The issues surrounding flavonoids provided a warning regarding the simplistic understanding that mutagens are necessarily carcinogens. These concerns have raised questions regarding the reliability of using microbial tests to assess the safety of environmental compounds and new industrial chemicals. In fact, extensive genotoxicity assessments, involving a variety of chemicals have demonstrated that relying solely on microbial tests, including Ames’ Salmonella test, is insufficient for safety assessment. As a result, a battery of tests for genotoxicity, including the in vitro Ames’ Salmonella test, in vitro chromosomal aberration test, and in vivo micronucleus test, have been established and are now recommended for evaluating the safety of environmental compounds and new industrial chemicals.26),27) Microbial tests, such as the Ames’ test, are highly valuable for initial assessments of a substance’s potential carcinogenicity.

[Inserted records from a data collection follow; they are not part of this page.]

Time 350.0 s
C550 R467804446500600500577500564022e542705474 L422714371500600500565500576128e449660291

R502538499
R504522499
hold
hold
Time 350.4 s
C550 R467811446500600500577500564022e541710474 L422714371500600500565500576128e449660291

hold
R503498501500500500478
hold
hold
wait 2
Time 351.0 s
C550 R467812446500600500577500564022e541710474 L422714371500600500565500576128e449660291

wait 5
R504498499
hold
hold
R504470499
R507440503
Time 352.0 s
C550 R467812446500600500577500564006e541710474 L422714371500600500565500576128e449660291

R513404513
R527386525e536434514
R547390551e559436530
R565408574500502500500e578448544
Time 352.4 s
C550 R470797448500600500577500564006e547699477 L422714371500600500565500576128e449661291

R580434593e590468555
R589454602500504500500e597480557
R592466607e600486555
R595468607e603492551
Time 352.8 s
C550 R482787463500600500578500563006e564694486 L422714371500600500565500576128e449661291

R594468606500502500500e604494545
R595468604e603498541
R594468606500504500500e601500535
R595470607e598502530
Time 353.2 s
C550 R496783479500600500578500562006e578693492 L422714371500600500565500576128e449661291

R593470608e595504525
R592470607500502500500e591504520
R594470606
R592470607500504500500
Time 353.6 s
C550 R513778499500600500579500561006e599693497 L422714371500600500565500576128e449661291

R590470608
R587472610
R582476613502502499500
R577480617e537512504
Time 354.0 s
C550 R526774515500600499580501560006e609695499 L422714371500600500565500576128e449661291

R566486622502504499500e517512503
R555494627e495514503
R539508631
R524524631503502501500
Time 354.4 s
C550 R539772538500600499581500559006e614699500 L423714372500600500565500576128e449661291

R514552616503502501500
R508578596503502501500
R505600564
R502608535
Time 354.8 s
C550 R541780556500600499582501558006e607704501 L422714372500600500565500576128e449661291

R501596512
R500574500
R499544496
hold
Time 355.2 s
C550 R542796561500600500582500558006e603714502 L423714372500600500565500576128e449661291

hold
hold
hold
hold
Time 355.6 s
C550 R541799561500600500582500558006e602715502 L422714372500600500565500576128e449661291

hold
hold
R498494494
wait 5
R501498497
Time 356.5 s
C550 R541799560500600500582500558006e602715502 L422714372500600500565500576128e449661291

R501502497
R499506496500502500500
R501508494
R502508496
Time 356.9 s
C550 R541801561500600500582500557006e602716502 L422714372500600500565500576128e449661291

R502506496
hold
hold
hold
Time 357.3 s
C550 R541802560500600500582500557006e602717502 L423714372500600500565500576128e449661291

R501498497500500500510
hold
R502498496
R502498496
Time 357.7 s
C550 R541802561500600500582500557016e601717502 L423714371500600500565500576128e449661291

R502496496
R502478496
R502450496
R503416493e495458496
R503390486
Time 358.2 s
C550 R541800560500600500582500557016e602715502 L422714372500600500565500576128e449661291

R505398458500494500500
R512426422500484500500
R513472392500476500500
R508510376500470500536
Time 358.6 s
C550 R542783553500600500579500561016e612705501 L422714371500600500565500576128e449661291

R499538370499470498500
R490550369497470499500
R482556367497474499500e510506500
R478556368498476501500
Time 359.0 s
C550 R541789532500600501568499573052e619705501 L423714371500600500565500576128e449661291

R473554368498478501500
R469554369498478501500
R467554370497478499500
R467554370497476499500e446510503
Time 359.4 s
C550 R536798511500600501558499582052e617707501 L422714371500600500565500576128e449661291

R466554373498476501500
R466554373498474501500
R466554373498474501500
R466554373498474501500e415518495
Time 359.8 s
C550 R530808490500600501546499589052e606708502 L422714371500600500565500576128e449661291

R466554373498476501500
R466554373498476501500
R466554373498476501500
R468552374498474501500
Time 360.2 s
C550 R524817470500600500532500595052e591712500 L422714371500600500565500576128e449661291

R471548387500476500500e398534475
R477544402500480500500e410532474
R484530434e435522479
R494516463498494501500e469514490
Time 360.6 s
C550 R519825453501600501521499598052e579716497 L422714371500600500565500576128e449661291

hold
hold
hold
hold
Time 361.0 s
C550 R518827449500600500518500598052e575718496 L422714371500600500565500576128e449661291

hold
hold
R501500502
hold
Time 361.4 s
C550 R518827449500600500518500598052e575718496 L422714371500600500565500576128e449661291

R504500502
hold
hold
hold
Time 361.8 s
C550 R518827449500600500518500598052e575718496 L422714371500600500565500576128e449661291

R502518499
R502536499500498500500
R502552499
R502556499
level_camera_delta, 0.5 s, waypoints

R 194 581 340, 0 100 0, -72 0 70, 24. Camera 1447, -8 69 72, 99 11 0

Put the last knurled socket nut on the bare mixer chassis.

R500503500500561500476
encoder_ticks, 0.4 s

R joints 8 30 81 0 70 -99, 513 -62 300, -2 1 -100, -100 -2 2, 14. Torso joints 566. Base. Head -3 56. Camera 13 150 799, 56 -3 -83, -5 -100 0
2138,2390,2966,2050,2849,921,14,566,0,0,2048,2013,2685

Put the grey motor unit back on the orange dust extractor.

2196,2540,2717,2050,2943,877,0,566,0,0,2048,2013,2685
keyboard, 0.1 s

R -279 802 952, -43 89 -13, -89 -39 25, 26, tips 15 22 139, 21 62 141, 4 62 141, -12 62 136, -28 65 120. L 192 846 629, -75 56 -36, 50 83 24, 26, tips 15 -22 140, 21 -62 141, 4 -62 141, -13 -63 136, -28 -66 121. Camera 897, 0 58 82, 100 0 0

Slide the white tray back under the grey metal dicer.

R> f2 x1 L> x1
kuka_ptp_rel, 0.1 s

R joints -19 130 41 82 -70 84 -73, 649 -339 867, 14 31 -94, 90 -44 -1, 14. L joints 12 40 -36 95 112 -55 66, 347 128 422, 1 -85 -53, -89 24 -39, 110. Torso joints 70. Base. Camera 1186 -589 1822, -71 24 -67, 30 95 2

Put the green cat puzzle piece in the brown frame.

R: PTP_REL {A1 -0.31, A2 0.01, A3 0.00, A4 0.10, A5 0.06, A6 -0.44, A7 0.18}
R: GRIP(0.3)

However, it is important to note that comprehensive, long-term animal tests are essential to confirm the safety of chemicals. These tests typically require an experimental period of approximately two years and are financially demanding. Therefore, alternative approaches involving animal tests that focus on precancerous lesions with relatively short experimental periods and using transgenic and knockout animals with increased susceptibility have been proposed and adopted.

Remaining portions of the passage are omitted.